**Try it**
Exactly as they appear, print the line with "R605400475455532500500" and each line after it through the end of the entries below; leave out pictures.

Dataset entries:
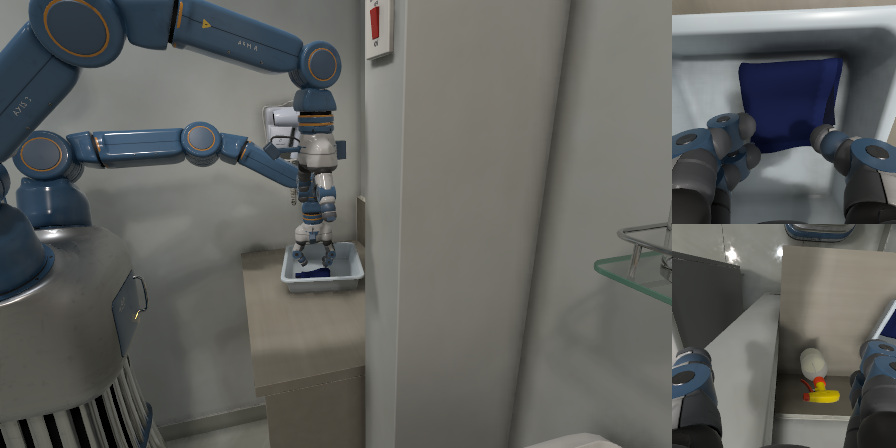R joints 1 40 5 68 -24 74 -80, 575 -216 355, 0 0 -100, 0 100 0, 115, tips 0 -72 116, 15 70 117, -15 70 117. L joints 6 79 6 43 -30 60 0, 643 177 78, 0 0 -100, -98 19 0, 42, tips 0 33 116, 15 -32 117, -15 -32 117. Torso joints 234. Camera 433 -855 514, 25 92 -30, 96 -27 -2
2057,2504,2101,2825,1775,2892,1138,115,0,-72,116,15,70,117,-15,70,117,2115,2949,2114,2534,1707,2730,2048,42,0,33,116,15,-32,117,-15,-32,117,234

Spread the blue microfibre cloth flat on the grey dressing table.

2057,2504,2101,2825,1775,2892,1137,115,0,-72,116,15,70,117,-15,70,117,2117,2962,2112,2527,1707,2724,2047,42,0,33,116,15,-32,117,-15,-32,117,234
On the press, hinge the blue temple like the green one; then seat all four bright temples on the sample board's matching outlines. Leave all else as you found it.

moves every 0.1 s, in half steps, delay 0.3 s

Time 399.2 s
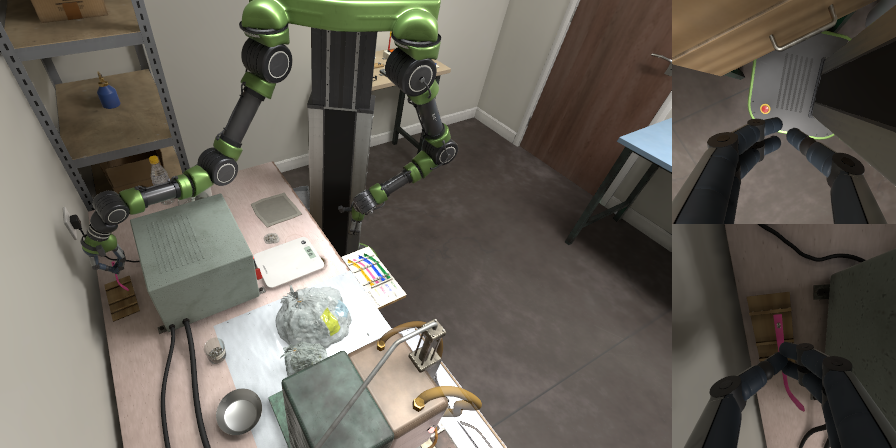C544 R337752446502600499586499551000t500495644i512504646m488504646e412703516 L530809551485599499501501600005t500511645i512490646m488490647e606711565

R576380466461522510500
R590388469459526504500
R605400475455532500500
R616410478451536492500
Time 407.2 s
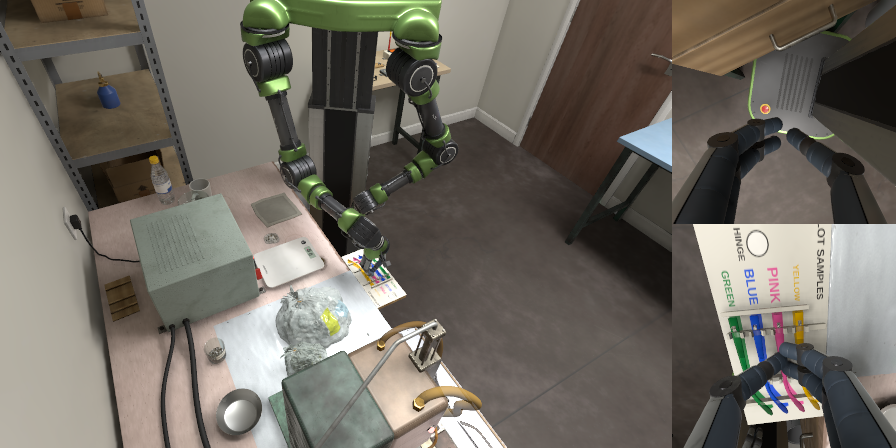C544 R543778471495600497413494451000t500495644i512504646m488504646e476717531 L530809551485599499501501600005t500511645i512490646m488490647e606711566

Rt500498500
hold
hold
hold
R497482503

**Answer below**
R605400475455532500500
R616410478451536492500
Time 407.2 s
C544 R543778471495600497413494451000t500495644i512504646m488504646e476717531 L530809551485599499501501600005t500511645i512490646m488490647e606711566

Rt500498500
hold
hold
hold
R497482503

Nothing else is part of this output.